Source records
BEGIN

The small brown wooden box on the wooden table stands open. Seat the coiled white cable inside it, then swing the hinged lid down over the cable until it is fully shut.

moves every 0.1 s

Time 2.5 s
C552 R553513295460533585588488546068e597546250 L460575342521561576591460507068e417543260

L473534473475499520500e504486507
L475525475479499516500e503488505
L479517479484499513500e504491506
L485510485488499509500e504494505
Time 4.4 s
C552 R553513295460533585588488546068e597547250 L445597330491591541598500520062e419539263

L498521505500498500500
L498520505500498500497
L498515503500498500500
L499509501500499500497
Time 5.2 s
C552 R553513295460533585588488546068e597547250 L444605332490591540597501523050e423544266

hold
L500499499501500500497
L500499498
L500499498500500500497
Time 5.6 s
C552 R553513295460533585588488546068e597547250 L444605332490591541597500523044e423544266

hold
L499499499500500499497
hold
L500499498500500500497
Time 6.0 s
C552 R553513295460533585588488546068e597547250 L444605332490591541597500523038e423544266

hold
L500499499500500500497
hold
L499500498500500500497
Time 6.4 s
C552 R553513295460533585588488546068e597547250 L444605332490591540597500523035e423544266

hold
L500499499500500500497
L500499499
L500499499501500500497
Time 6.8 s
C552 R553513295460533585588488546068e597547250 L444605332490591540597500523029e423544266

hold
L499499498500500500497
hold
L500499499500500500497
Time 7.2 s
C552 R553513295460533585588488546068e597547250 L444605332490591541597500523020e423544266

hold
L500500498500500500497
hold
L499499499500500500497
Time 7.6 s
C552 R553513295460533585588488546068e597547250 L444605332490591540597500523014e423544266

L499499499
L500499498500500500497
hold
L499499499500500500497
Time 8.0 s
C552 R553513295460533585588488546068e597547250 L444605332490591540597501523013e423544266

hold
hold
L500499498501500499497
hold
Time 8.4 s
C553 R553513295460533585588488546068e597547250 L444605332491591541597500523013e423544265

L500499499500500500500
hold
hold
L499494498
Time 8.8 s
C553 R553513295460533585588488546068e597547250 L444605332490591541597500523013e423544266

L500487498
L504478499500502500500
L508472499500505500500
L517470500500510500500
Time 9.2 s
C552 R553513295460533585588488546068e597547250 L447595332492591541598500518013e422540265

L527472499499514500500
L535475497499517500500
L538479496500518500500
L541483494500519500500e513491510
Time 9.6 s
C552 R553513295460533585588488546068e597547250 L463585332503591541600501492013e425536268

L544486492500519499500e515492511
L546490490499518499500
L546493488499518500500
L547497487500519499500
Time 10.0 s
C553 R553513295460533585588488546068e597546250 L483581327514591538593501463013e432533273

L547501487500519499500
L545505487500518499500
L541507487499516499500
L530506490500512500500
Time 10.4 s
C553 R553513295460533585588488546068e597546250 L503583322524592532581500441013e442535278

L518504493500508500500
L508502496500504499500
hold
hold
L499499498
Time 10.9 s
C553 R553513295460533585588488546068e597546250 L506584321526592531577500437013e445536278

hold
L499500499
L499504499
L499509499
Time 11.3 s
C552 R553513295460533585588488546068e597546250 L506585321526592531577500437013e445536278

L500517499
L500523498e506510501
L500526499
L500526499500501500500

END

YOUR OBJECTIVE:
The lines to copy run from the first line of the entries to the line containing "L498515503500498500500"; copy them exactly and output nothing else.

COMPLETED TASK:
The small brown wooden box on the wooden table stands open. Seat the coiled white cable inside it, then swing the hinged lid down over the cable until it is fully shut.

moves every 0.1 s

Time 2.5 s
C552 R553513295460533585588488546068e597546250 L460575342521561576591460507068e417543260

L473534473475499520500e504486507
L475525475479499516500e503488505
L479517479484499513500e504491506
L485510485488499509500e504494505
Time 4.4 s
C552 R553513295460533585588488546068e597547250 L445597330491591541598500520062e419539263

L498521505500498500500
L498520505500498500497
L498515503500498500500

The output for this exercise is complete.